Nunca se sabe o que esperar de uma pessoa que gosta de ler e de estudar

Nunca se sabe o que esperar de uma pessoa que gosta de ler e de estudar

No bairro onde passei alguns anos de minha infância, estudar não era coisa a que se desse grande valor. Para a maioria das famílias, se o filho aprendesse o suficiente para conseguir emprego numa fábrica ou numa loja, já estava muito bom. Passar disso era ambicionar demais, já era estar querendo se meter a filho de doutor. Minha mãe, no entanto, era uma exceção, não sem motivo ela se chamava Conceição (no oficial); Ceção (para as coisas do dia a dia) e uma de suas ideias fixas era arrumar colégio para nós. De modo que eu e meus irmãos tínhamos grande dificuldade de escapar dos estudos. Apesar disso, eu comungava da crença geral entre a garotada local de que estudar contrariava a natureza humana. Não podia ser normal a gente ter que renunciar a jogar pelada ou apostar corrida pelas ruas para se enfurnar entre quatro paredes, contemplando a professora diante de um quadro negro, fazendo umas contas malucas que ninguém entendia.

 Mas havia nesse bairro certa mocinha que gostava de estudar. Aquilo rompia com a harmonia do universo. Lá ia ela carregando livros e cadernos e, ao contrário de nós outros, com a cara mais feliz do mundo. Sim, ela não apenas ia ao colégio, mas ia contente. Verdade que, sendo alguns anos mais velha do que nós, frequentava uma escola no Centro e ainda se dava ao luxo de ir e vir de bicicleta, enquanto nós marchávamos a pé para o grupo escolar da vizinhança. O mais assombroso era que havia quem garantisse que ela gostava também de ler, isto é, não se limitava aos que os professores mandavam, mas por conta própria enfiava os olhos e a cara em livros que ela mesma procurava.

 Diante de tamanha estranheza, também os adultos tinham a suspeita de que a moça era, como então se dizia, meio gira. Ou seja, meio pancada, meio abestada. Para falar francamente, meio maluca. A família, no entanto, tratava-a com naturalidade e até mesmo com orgulho. A mãe dela chegava a olhar a gente de cima, como se dissesse que a filha não era da nossa laia, muito pelo contrário, era alguém que gostava de estudar. Alguém que podia até vir a ser datilógrafa em algum escritório ou secretária em alguma fábrica, por que não?

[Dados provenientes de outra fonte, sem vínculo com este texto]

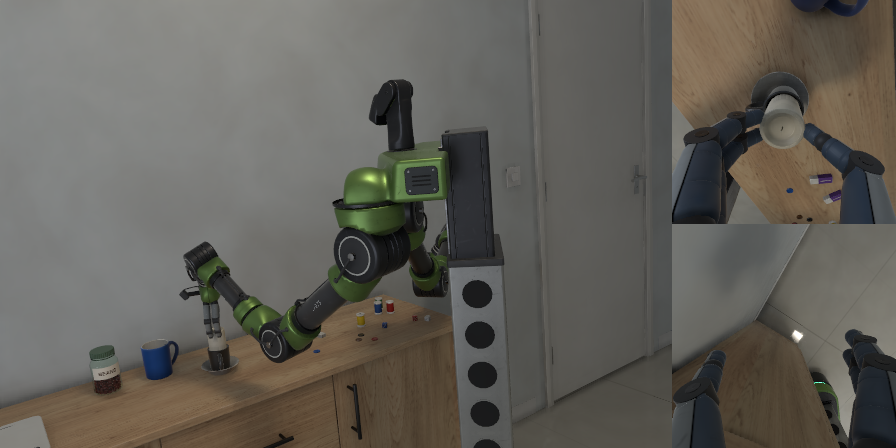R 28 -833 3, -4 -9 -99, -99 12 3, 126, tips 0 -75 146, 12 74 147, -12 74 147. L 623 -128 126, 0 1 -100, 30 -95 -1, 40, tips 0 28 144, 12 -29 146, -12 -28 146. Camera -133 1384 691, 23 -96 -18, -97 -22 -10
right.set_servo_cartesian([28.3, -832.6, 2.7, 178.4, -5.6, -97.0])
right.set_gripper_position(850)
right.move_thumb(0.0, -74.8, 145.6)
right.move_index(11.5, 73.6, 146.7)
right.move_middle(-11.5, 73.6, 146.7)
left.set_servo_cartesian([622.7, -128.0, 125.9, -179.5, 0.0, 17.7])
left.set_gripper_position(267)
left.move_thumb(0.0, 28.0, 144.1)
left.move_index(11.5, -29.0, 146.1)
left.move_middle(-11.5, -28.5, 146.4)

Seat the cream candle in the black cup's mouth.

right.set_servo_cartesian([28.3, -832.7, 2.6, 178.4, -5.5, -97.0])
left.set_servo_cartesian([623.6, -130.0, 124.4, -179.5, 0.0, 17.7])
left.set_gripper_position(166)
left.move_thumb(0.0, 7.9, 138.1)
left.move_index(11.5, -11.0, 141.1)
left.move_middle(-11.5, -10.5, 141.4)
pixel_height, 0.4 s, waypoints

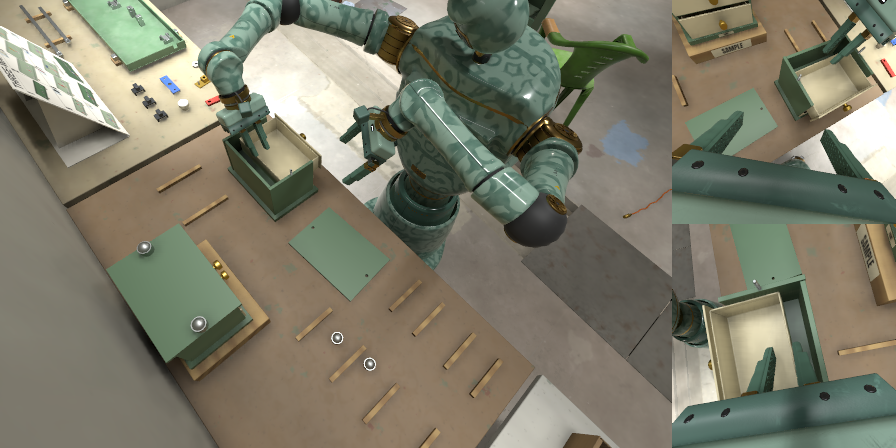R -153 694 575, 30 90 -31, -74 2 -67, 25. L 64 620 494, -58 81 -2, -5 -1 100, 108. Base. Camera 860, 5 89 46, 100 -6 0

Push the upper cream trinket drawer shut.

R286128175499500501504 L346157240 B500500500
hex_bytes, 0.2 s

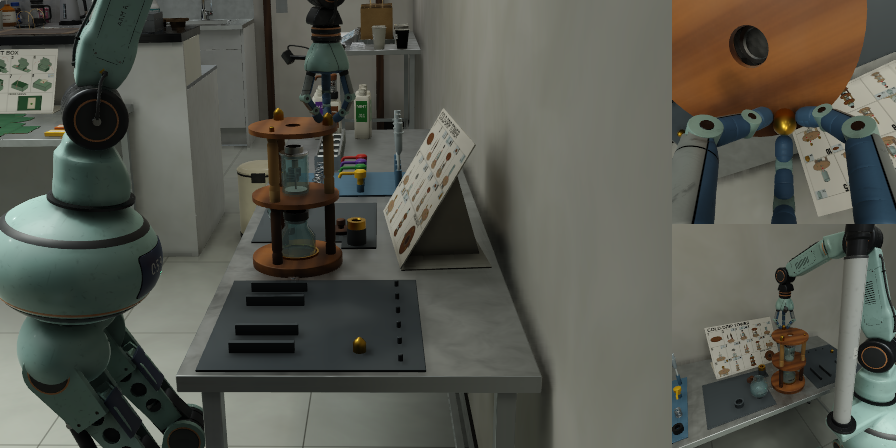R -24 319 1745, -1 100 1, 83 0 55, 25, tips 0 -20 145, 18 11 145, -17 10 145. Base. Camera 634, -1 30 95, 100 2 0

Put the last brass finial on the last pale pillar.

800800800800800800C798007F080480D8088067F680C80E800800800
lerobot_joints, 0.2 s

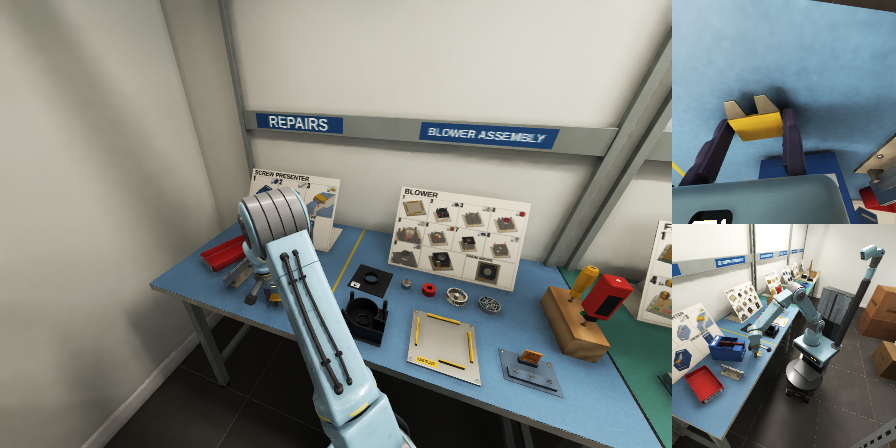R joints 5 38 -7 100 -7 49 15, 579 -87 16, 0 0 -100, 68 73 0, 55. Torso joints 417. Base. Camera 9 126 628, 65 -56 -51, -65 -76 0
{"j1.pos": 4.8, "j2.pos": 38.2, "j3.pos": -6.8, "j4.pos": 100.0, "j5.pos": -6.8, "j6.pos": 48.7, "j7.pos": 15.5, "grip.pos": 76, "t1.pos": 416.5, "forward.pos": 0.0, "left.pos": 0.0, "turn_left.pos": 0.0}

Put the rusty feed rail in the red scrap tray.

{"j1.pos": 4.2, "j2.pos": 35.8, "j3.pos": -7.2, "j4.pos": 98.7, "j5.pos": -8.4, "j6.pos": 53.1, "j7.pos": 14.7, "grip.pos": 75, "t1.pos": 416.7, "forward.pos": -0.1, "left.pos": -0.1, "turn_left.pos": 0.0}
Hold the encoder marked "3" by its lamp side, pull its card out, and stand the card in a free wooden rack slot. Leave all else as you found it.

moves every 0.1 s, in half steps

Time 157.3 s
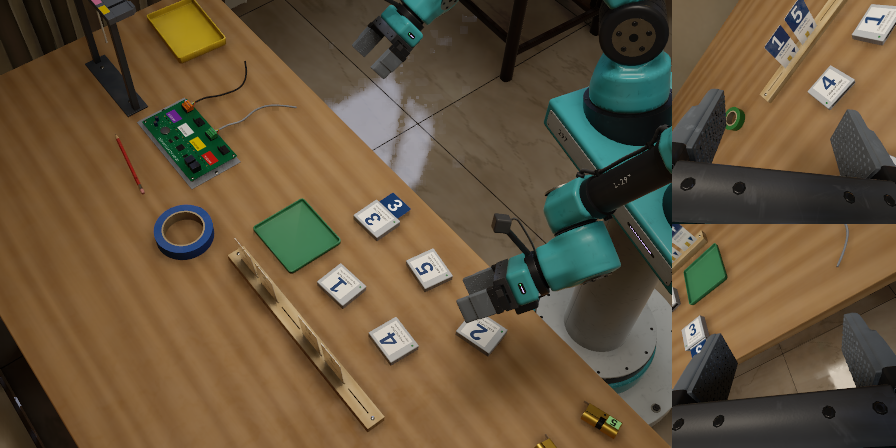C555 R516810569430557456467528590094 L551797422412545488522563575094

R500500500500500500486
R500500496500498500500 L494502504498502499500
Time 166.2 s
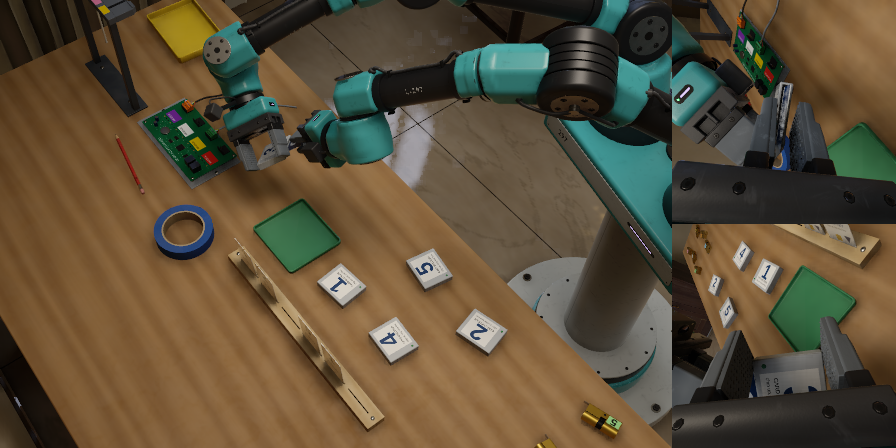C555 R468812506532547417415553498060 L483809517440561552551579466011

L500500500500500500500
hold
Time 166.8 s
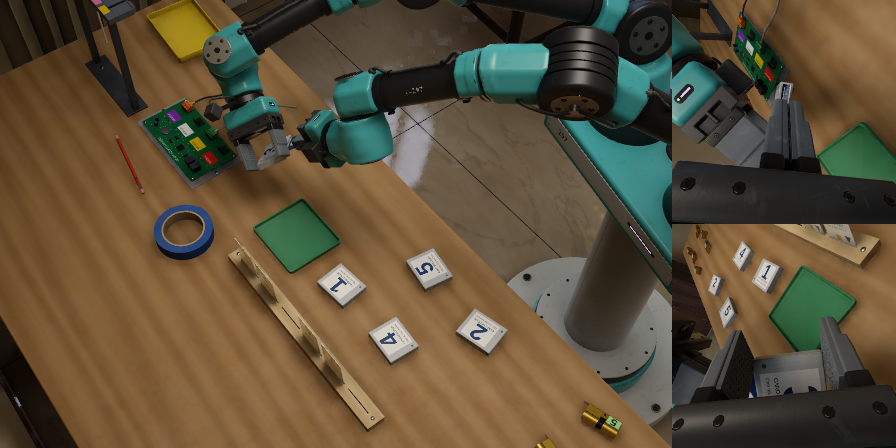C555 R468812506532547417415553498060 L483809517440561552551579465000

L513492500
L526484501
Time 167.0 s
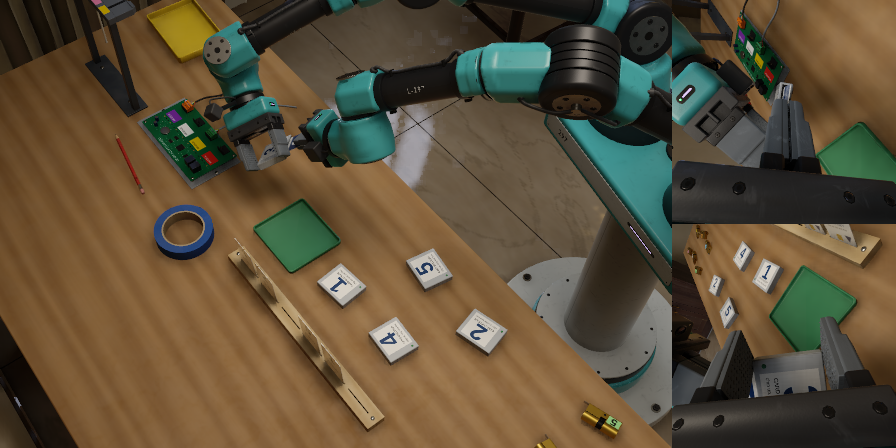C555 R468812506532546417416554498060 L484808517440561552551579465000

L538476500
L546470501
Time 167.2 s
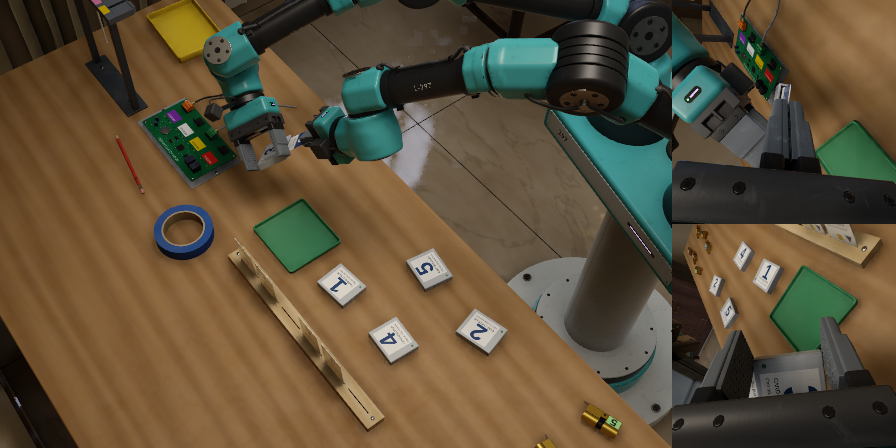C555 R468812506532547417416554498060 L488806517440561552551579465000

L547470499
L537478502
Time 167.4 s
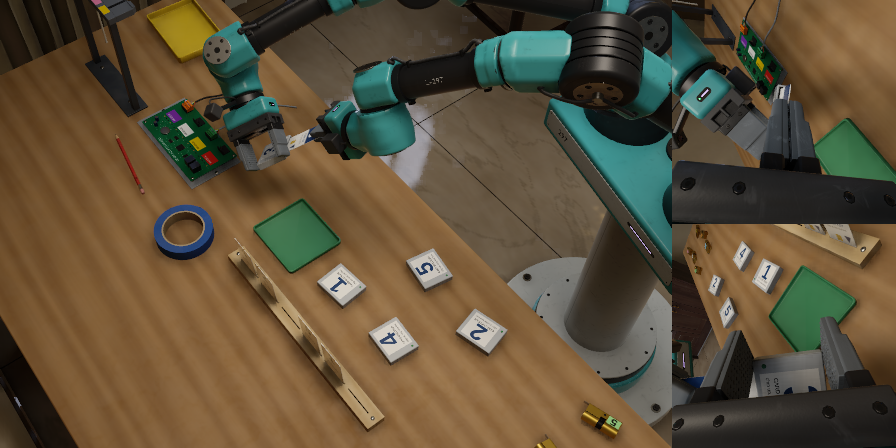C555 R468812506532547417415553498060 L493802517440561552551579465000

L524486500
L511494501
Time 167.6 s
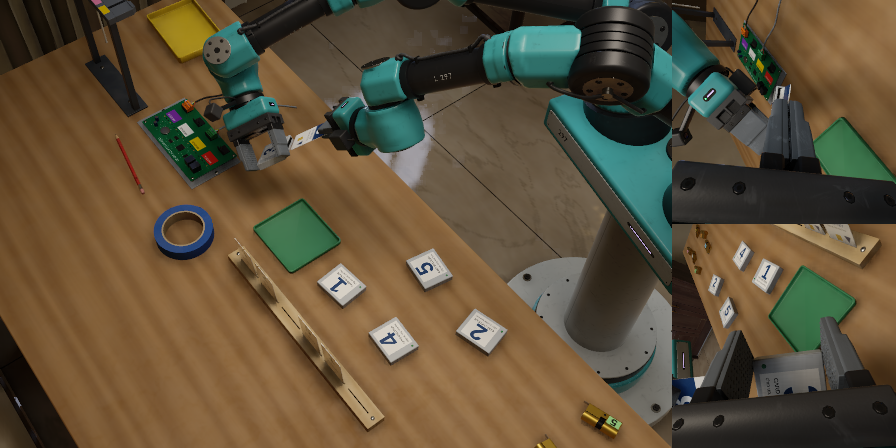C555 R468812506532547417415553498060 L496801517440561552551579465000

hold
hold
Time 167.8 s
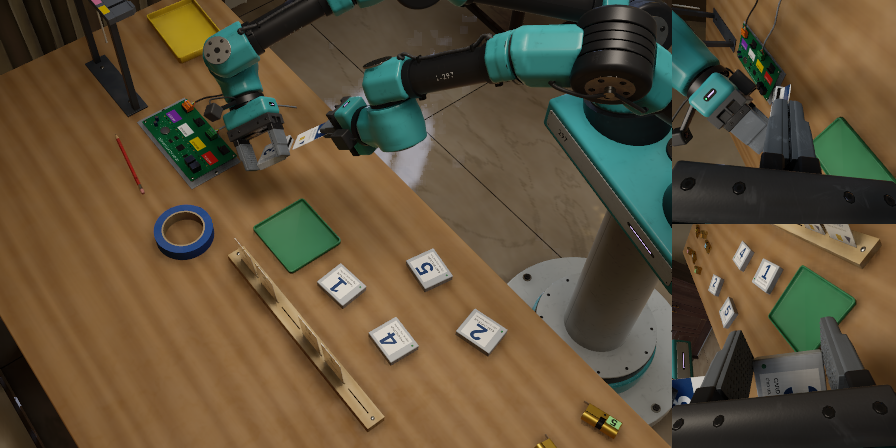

Nós, meninos, nunca tivemos dúvida sobre a pouca sanidade mental da moça. Alguns, mais benevolentes, a consideravam esquisita; os demais a tinham na conta de doida varrida. Quando ela passava pedalando, pontas de cadernos e livros olhando para fora da pasta abarrotada, a gente parava para contemplar com curiosidade e um pouco de medo ─ nunca se sabe o que esperar de uma pessoa que gosta de ler e de estudar. Mas o fato é que a moça nunca nos fez outro mal, a não ser o mau exemplo que dava e que alguns pais logo começaram a querer que os filhos imitassem. Isso não me afetou muito porque, como já disse, mesmo que eu não quisesse, Ceção me mandava para as aulas. Quanto aos livros, muito cedo também eu viria a contrair a incurável doença de gostar deles.

Aquela misteriosa moça só deixou de ser para nós um mistério quando tomou um tombo de bicicleta. Aconteceu que certo dia ela não conseguiu equilibrar em cima de duas rodas o corpo e a sabedoria e ambos vieram ao chão. A pobrezinha ficou esparramada no meio da rua, numa deselegância que ninguém podia imaginar numa pessoa tão estudiosa. Um cidadão chegou para socorrê-la antes que ela pudesse arrumar a saia, tendo ele, no entanto, a infeliz gentileza de acalmá-la dizendo: “Não adianta esconder que eu já vi tudo!” Mas levantou-a com cuidado, enquanto os moleques juntavam pertences dela e cheios de cerimônia os entregavam.

A partir daquele dia deixamos de ver aquela jovem como um ser estranho, quase do outro mundo. Foi com certeza o momento em que de uma vez por todas compreendemos que os intelectuais são apenas seres humanos e que, como todos os mortais, estão sujeitos a quedas e fracassos.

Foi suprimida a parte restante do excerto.